Alcuni autori hanno ben sintetizzato la differenza nella disciplina dell’onere della prova all’interno delle disposizioni che recepiscono il principio di precauzione nei due accordi, affermando che: mentre l’Accordo sulle misure sanitarie e fitosanitarie domanda ad un Membro che intenda applicare restrizioni commerciali in base all’art. 5 par. 7. perché? Secondo il Protocollo sulla biosicurezza spetta agli altri Stati membri rispondere alla domanda perché no?19

In questo esame delle disposizioni del Protocollo di Cartagena che potenzialmente potrebbero entrare in conflitto con le norme che regolano l’odierno sistema degli scambi internazionali, rientrano anche quelle relative alla etichettatura degli Ogm. Come sappiamo, l’art. 18 par. 2 del Protocollo prevede che nella documentazione relativa al trasporto di Ogm, destinati all’alimentazione, o ad ulteriori processi di lavorazione, sia specificato che il carico “può contenere organismi viventi modificati”. L’articolo in questione non indica comunque quale sia il fine specifico dell’etichettatura imposta, cioè se questa sia volta a tutelare la salute umana o ad informare i consumatori sui rischi che gli organismi transgenici comportano per la diversità biologica20.

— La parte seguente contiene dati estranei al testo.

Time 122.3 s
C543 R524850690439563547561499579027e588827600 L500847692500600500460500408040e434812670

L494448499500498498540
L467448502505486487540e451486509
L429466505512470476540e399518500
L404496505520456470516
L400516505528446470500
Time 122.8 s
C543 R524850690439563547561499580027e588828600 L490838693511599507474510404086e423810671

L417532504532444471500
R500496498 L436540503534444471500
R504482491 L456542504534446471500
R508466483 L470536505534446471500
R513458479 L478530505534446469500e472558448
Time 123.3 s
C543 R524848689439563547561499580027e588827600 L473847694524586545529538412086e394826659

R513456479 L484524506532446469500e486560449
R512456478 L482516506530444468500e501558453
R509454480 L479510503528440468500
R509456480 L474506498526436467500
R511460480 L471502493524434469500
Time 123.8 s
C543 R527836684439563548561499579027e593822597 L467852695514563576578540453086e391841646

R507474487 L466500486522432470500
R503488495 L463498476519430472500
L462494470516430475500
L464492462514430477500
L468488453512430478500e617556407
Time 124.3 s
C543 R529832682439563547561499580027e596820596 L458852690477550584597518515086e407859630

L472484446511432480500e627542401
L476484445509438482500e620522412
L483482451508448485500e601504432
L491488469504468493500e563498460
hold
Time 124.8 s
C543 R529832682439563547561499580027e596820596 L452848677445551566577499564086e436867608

La mancanza di un’esplicita dichiarazione in merito, rappresenta un elemento di fondamentale importanza in quanto, non consente di chiarire quali sono le disposizioni dell’Omc alle quali tale norma può essere riferita. Abbiamo avuto modo di spiegare, infatti, come sia l’Accordo sulle misure sanitarie e fitosanitarie, sia quello sugli ostacoli tecnici agli scambi contengano disposizioni in materia di etichettatura dei prodotti esportati, e l’unico criterio per assoggettare le procedure di labelling all’uno o all’altro accordo consiste nell’esaminare il loro fine.
In base alle considerazioni già effettuate in merito alla funzione dell’etichettatura nel campo degli Ogm, abbiamo visto come diversi autori si sono espressi, concordemente alla posizione dei paesi produttori di derrate transgeniche, a favore dell’applicazione dell’Accordo Technical barrier to trade-Tbt21. Sappiamo però che uno dei principali criteri disposti dall’Accordo sugli ostacoli tecnici agli scambi per giudicare la legittimità delle regolamentazioni tecniche applicate (in questo caso quelle relative all’etichettatura), consiste in un’analisi del rapporto costi-benefici 22.

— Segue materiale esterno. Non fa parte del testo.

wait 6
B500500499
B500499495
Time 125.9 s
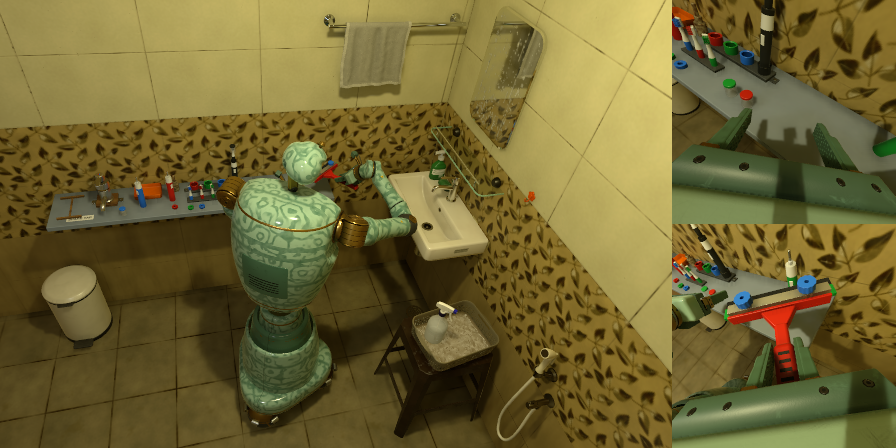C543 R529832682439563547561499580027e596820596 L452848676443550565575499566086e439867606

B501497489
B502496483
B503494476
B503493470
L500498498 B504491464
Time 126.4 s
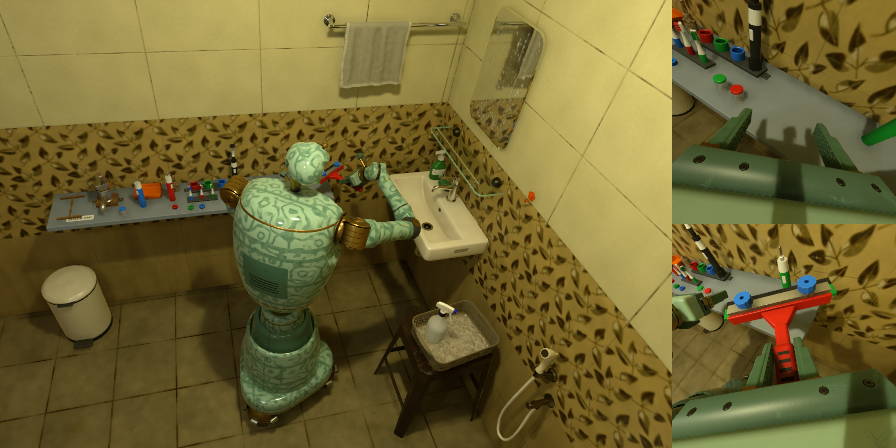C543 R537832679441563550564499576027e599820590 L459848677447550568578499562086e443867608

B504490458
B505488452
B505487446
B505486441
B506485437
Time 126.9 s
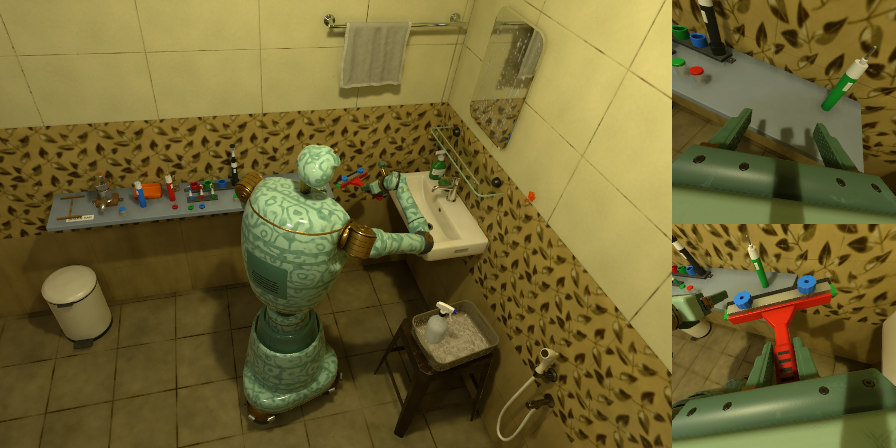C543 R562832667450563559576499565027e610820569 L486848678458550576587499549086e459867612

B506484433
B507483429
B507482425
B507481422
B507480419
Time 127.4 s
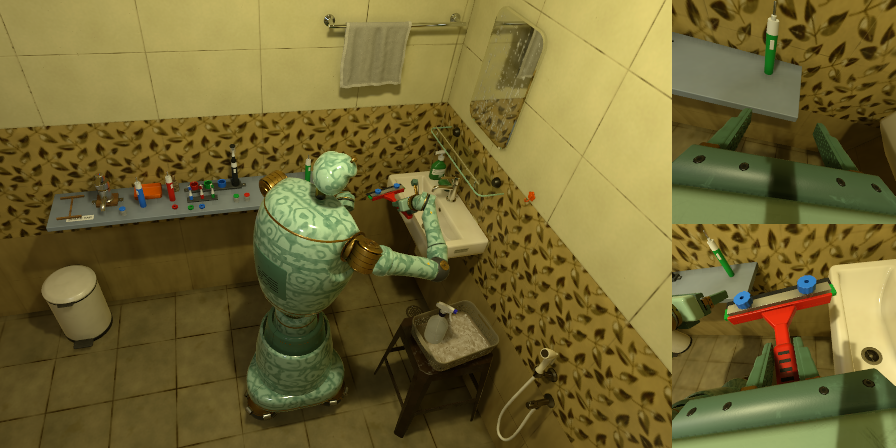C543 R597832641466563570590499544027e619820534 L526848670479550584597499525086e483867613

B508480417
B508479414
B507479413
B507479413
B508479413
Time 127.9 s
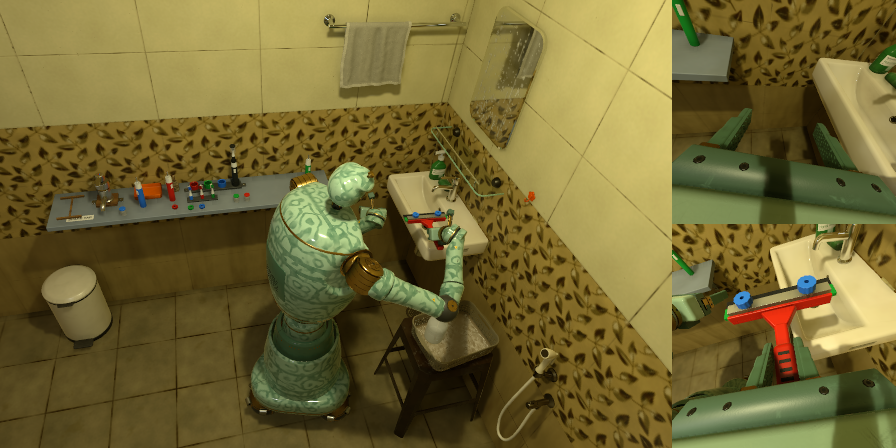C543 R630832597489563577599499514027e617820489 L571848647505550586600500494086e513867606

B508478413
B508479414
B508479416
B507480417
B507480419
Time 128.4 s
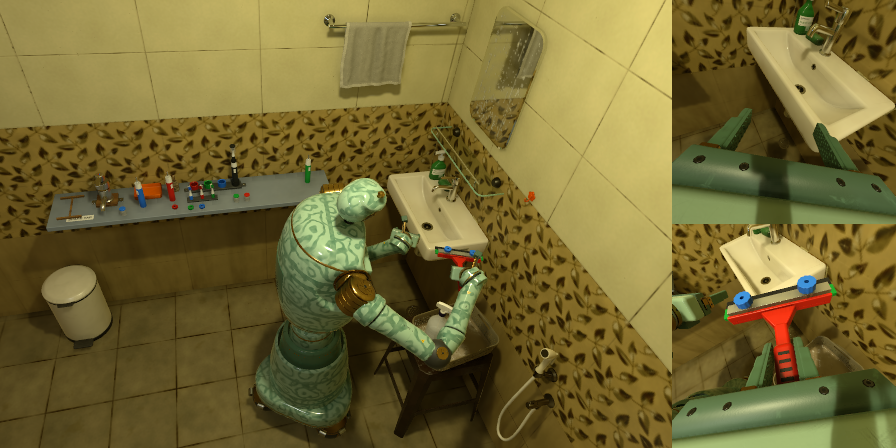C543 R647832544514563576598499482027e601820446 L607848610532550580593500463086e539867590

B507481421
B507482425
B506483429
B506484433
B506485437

Secondo tale criterio una determinata misura è ritenuta legittima, soltanto se i costi relativi alla sua applicazione non saranno superiori ai benefici che questa comporta. L’applicazione di tale criterio non consente delle previsioni ottimistiche in merito alla possibilità che il sistema di etichettatura disposto dall’art. 18 par. 2 del Protocollo di Cartagena possa essere giudicato positivamente in ambito Omc, in quanto difficilmente i costi ad esso relativi si riveleranno contenuti. L’elevato livello delle spese connesse al sistema di etichettatura previsto dal Protocollo deriverà, secondo le previsioni di alcuni autori, da un’estensione di tali costi anche ai produttori che esportano prodotti non contenenti Ogm23

L’espansione prevista nella produzione e commercializzazione dei prodotti transgenici, comporterà, infatti, sempre maggiori possibilità di contaminazione ai danni di quelli biologici, attraverso le varie fasi della catena produttiva e di quella distributiva. I produttori che intenderanno conservare l’identità biologica dei loro prodotti potranno farlo soltanto se saranno in grado di mettere in atto una dettagliata procedura monitoraggio, ed una serie di regolamenti tecnici, volti a garantire che i loro beni non sono soggetti ad alcun tipo di contaminazione nel corso delle fasi produttive e distributive, e che l’assenza dell’etichetta “may contain” assicura realmente la “non transgenicità” del prodotto24. Poiché il Protocollo non contiene alcuna disposizione che faccia riferimento al rapporto costi-benefici previsto dall’Accordo Tbt, è difficile prevedere se in ambito Omc il sistema di etichettatura disposto sarà ritenuto legittimo o se al contrario, in ragione dei suoi costi elevati, sarà considerato un’ingiustificata restrizione degli scambi internazionali25 Un'altra disposizione che potrebbe rivelarsi difficilmente conciliabile con quelle dell’Omc è l’art. 26 del Protocollo, che consente agli Stati, al fine di decidere se concedere o meno l’autorizzazione all’introduzione di nuove varietà di organismi transgenici, di valutare fattori di carattere economico e sociale. Tale articolo stabilisce che le Parti, nell’adozione di decisioni sulle importazioni in base alle disposizioni del Protocollo o di normative nazionali che integrano lo stesso, possono prendere in considerazione, anche se compatibilmente con i loro obblighi internazionali, gli effetti socio-economici derivanti dall’impatto degli organismi geneticamente modificati sulla conservazione della diversità biologica, ed in particolare il valore che essa rappresenta per le comunità indigene locali26

 La presenza di una deroga alla libertà di commercio degli Ogm da adottare in ragione di fattori socio-economici all’interno di un accordo per la difesa della biodiversità e della salute umana, ha posto in fase negoziale alcuni interrogativi in merito alla conformità del contesto. Ciò ha spinto la maggior parte dei paesi europei, a proporre, senza successo, l’elaborazione di un accordo ad hoc volto a regolare gli aspetti socio-economici ed anche le numerose problematiche di carattere etico legate agli organismi geneticamente modificati27.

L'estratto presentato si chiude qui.